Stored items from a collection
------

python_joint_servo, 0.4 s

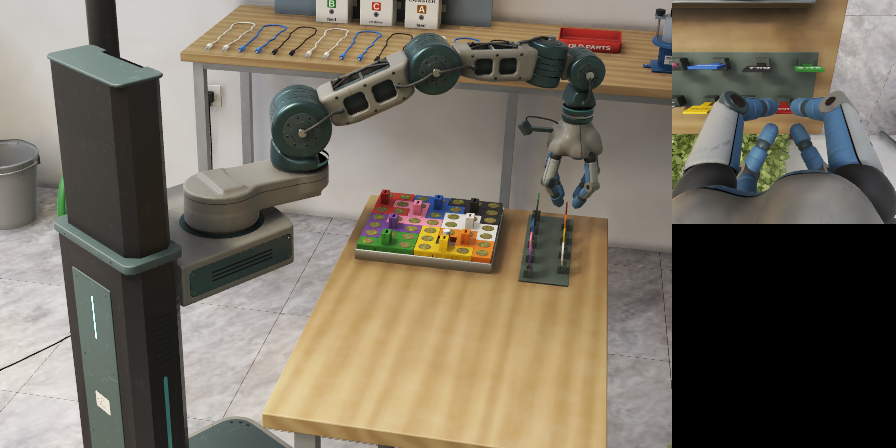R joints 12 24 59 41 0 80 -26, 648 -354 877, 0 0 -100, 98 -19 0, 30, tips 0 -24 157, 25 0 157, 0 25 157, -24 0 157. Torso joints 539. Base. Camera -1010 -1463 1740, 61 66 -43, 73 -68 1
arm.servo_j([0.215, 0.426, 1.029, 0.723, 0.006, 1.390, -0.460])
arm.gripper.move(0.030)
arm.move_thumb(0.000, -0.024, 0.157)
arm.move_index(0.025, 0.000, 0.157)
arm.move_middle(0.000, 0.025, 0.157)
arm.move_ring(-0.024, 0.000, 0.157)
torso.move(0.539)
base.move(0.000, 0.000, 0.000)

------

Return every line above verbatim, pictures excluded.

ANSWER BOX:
python_joint_servo, 0.4 s

R joints 12 24 59 41 0 80 -26, 648 -354 877, 0 0 -100, 98 -19 0, 30, tips 0 -24 157, 25 0 157, 0 25 157, -24 0 157. Torso joints 539. Base. Camera -1010 -1463 1740, 61 66 -43, 73 -68 1
arm.servo_j([0.215, 0.426, 1.029, 0.723, 0.006, 1.390, -0.460])
arm.gripper.move(0.030)
arm.move_thumb(0.000, -0.024, 0.157)
arm.move_index(0.025, 0.000, 0.157)
arm.move_middle(0.000, 0.025, 0.157)
arm.move_ring(-0.024, 0.000, 0.157)
torso.move(0.539)
base.move(0.000, 0.000, 0.000)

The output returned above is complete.